4 to 6 uops if the leading pop and/or trailing push optimize out. 8 to 10 bytes. Being able to optimize out the trailing push also saves an instruction in the next block if it happens. But even more importantly, avoids store/reload latency on the critical path dependency chain.

It's barely worse in the case where it can't optimize away the trailing push, and better if it can, so this is probably good.

If you can select between pop/operate/push versions vs. op [esp] versions based on whether optimizing away the push/pop is possible, that would let you choose the best of both worlds.

<DIVIDE-UNSIGNED-STACK> There's no reason to use EBX here; you can use ECX, like you're already clobbering for shifts, letting you potentially keep something useful in EBX. You can also use xor-zeroing for EDX. For some reason you decided to pop both operands here ahead of div, instead of div dword [esp]. That's fine, as discussed above push/pop can hopefully optimize away.

<DIVIDE-UNSIGNED-STACK>
pop ebx
pop eax
mov edx, 0
div ebx
push eax    ;edx for modulo

Your AND-STACK-LOGICAL should compute in registers, not memory. It's annoying to get a full dword width result and also avoid false dependencies / partial register shenanigans.
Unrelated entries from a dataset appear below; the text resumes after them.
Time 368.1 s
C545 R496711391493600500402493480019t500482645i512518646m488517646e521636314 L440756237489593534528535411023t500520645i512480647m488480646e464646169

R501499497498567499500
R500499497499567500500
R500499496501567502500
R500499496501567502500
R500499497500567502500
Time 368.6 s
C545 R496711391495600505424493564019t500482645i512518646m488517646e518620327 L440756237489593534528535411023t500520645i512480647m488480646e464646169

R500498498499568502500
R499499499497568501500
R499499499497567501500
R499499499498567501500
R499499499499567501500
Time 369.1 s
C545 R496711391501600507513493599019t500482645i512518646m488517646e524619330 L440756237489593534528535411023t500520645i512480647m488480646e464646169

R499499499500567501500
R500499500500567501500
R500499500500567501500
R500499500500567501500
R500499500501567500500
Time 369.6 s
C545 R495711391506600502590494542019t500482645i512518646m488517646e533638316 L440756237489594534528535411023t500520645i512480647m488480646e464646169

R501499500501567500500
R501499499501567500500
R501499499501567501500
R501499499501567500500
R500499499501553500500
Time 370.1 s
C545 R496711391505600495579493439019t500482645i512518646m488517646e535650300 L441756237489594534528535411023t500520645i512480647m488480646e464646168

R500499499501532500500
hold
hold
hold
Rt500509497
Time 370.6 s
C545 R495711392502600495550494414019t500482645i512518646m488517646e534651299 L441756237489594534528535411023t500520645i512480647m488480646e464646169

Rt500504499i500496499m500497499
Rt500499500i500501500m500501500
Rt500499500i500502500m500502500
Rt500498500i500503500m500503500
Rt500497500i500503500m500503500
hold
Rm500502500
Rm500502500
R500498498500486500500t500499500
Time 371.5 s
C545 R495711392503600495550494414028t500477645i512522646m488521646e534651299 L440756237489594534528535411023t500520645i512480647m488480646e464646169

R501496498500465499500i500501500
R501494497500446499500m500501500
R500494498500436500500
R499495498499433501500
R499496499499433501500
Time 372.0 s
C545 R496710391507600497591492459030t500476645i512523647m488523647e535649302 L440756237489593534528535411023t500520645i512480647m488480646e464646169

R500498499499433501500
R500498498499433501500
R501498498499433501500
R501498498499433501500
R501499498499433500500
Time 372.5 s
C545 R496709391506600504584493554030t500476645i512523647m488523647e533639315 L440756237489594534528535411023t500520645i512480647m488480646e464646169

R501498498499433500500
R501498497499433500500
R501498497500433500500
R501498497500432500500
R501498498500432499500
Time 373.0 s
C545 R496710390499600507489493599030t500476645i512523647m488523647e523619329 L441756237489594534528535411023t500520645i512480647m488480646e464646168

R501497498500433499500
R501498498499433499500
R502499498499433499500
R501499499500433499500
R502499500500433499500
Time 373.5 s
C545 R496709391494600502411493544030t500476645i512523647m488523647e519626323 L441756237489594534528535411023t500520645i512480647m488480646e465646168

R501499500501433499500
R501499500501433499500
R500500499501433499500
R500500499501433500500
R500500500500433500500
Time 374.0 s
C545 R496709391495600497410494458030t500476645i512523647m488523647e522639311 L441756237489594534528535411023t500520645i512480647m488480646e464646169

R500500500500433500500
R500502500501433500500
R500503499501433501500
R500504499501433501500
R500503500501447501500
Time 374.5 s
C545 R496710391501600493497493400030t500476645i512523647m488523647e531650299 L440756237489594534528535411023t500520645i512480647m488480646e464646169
For example, even GCC chooses to write DL without first xor-zeroing EDX for return a && b;: https://godbolt.org/z/hS9RrA. But fortunately we can choose wisely and mitigate the false dependency for modern CPUs by writing a register that was already part of the dependency chain leading to this instruction. (and eax,edx after writing dl would still lead to a partial-register stall on Nehalem / Core2 or earlier, but those are obsolete.)

<AND-STACK-LOGICAL>
pop   ecx
pop   edx
xor   eax, eax
test  ecx, ecx         ; peephole optimization for cmp reg,0  when you have a value in a reg
setnz al               ; same instruction (opcode) as setne, but the semantic meaning for humans is better for NZ then NE
test  edx, edx
setnz dl
and   eax, edx         ; high garbage in EDX above DL ANDs away to zero.
push  eax
; net 1 total pop = 2 pop + 1 push

This is going to be smaller as well as much better than your AND-STACK-LOGICAL, avoiding multiple store-forwarding stalls.

<DEREF-STACK> could also use some work, as Nate points out:

<DEREF-STACK>
pop eax                   ;eax = address
push dword [eax]          ;push *address

(or to optimize for push/pop elimination, mov eax, [eax] / push eax.)